Statistical analysis
Statistical analysis was performed using the Statistical Package for the Social Sciences (SPSS) version 21 (IBM). The normality of the distribution was tested by the Shapiro–Wilk test. Quantitative variables showing normal distribution were expressed as means (M) and standard deviation (SD) and presented as M (SD); otherwise, the median (Me) with interquartile range (Q1; Q3) were reported. Differences in the mean values between groups were analyzed using ANOVA with pairwise comparisons using Student's t-test with Bonferroni correction. For non-normally-distributed parameters, the nonparametric Kruskal–Wallis test was used to compare numerical data between groups, followed by pairwise comparison using the Mann–Whitney U-test for unpaired samples. When several groups were compared, Bonferroni correction was applied for multiple comparisons. Equality of variance was assessed by Levene's test. Categorical variables were compared by the χ2 test with the Yates correction; Fisher's exact test was used for small samples. Correlation analysis was conducted by calculating Pearson's correlation coefficient for normally distributed variables and Spearman's rank correlation for non-normally distributed quantitative variables. A ROC analysis was performed to calculate the threshold level of variables, their specificity and sensitivity to identify the risk of metabolic disorders. The critical level of significance when the testing statistical hypothesis was considered at p=0.05.
Results
IGT was detected in 20/129 (15.5%) patients, IR and hyperinsulinemia in 45/129 (34.9%) and 44/129 (34.1%), respectively, dyslipidemia in 50/129 (38.8%). Densitometry showed an excess of total adipose tissue in 95/129 (73.6%) patients with a mean value of 35.4 (6.9%) and BMI of 23.8 (4.8) kg/m2. Of them, 65/95 (68.4%) had excess visceral adiposity with a median adipose tissue of 418.5 (199.5; 735.5) g. A direct relationship was established between the amount of visceral adipose tissue and all carbohydrate and lipid metabolism indicators. The highest correlation was observed with fasting insulin (r=0.666, 95% CI=0.557–0.752), p<0.01) and the HOMA (r=0.667, CI=0.559–0.753, p<0.01) (Fig. 1).

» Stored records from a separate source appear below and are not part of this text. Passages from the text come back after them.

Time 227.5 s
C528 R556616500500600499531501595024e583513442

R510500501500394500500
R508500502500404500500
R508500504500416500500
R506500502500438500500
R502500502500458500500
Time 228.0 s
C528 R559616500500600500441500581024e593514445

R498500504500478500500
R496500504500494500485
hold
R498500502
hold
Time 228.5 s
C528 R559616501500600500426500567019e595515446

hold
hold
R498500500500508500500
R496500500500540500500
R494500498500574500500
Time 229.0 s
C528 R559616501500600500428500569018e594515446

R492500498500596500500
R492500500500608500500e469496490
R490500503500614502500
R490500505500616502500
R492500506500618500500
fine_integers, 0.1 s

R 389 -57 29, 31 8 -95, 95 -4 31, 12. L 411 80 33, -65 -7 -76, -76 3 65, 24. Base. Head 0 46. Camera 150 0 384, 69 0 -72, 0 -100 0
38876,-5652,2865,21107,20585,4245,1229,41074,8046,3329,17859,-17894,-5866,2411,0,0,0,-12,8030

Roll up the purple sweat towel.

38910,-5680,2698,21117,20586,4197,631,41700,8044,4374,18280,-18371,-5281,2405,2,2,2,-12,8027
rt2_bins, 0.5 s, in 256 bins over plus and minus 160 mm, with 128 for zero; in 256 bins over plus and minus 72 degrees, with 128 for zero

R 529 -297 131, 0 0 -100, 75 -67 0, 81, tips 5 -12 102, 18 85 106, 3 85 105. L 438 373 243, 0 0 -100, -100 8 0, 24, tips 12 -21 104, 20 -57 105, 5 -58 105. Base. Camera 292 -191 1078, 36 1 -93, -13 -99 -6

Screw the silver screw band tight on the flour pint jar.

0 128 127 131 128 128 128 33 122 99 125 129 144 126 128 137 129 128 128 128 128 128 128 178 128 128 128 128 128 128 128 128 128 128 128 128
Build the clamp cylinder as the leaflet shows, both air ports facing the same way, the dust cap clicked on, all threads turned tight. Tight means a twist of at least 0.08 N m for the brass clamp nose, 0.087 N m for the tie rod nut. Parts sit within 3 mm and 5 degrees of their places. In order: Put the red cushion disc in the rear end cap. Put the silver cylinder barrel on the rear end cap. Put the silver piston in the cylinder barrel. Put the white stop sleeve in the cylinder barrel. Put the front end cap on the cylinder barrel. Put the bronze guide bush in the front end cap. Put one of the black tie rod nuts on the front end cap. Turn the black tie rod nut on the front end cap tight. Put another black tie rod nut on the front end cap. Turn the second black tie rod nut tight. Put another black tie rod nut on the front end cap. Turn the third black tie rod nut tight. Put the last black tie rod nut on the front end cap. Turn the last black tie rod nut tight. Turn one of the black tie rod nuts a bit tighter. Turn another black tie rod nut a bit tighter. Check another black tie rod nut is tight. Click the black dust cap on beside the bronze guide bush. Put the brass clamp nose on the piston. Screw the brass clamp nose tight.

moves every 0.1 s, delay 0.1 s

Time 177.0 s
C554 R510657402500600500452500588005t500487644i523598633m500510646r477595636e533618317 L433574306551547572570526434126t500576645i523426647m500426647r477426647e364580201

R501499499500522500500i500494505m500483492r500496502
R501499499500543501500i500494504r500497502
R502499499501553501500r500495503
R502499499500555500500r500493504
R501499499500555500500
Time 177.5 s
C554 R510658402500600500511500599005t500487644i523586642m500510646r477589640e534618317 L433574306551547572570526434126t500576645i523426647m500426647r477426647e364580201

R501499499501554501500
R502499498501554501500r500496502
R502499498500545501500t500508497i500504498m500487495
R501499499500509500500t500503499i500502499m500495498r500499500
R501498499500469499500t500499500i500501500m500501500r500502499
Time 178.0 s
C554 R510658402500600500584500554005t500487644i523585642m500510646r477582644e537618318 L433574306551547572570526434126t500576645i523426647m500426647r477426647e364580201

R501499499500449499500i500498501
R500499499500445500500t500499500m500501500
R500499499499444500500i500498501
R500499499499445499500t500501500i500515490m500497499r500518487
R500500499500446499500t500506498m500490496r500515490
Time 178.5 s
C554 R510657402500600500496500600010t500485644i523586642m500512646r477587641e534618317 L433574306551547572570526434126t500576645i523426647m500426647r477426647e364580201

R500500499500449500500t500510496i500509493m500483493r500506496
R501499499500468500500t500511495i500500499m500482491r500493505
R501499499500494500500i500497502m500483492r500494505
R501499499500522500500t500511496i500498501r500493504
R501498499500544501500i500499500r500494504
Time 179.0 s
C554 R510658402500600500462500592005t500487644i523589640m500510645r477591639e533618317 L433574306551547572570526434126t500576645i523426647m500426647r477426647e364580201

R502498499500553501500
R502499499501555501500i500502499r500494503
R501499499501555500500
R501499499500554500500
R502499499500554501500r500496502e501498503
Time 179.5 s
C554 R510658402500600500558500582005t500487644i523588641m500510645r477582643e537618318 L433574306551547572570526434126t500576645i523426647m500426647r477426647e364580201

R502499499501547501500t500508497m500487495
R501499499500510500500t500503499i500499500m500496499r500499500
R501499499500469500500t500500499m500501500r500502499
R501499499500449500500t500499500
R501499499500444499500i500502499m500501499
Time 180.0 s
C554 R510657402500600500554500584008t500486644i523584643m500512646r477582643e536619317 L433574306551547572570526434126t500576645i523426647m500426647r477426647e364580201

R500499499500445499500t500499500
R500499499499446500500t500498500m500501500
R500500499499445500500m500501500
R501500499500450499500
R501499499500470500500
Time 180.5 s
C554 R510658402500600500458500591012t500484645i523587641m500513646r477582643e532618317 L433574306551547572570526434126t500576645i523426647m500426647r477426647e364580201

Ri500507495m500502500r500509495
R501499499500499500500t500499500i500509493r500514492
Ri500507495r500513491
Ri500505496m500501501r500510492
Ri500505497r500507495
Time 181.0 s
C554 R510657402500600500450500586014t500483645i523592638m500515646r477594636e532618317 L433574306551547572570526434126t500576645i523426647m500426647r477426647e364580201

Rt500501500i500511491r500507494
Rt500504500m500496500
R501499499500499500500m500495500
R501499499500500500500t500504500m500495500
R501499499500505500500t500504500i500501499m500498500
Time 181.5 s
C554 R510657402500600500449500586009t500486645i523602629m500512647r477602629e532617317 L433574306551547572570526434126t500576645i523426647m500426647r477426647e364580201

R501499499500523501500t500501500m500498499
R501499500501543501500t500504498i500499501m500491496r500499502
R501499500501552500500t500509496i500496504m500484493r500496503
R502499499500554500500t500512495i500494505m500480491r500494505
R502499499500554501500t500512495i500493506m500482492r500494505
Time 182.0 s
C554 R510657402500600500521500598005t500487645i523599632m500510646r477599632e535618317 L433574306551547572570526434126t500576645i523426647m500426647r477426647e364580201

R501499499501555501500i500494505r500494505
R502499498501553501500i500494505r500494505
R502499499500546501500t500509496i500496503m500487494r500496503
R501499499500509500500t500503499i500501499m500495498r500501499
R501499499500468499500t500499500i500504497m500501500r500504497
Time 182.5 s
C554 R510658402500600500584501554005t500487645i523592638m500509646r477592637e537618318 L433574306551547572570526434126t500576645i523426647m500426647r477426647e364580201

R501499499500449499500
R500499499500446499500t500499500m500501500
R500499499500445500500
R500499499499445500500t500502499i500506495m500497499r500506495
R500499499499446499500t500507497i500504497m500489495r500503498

At the next stage, we compared metabolic parameters and body composition of patients with normal BMI, overweight and obesity. In the obese group, an increase in the IR index was present in 17/19 (89.5%) patients and hyperinsulinemia in 13/19 (68.4%). In the overweight group, these indicators were 10/29 (34.5%) (p<0.001) and 11/29 (37.9%) (p=0.039) and did not differ statistically significantly with patients with normal body weight [16/81 (19.8%) (p=0.110) and 19 / 81 (23.5%) (p=0.134)]. IGT was diagnosed in 8/19 (42.1%) patients with obesity, in 6/29 (20.7%) with overweight (p=0.111), and in 8/81 (9, 9%) with normal body weight (in comparison with overweight p=0.134). Dyslipidemia was observed in 11/19 (57.9%) obese patients, 13/29 (44.8%) overweight (p=0.376) and 21/81 (25.9%) patients with normal BMI (in comparison with overweight p=0.059).
All overweight and obese patients had an excess of total adipose tissue. Its average percentage in these groups was 40.5 (3.7) % and 45.1 (3.2)% (p<0.001). In the group with normal BMI, this indicator was 31.1 (4.6) %. At the same time, in some patients, it reached the level of 42.8%. This is higher than the average value in the overweight group (40.5%). This is quite natural since 46/81 (56.8%) patients with normal BMI were found to have latent obesity characterized by excess adipose tissue; in 18/46 (39.1%) cases, it was represented by an excess of visceral adipose tissue. Based on this, we analyzed the body composition and metabolic profile of patients with normal BMI who had and did not have latent obesity (Table 1).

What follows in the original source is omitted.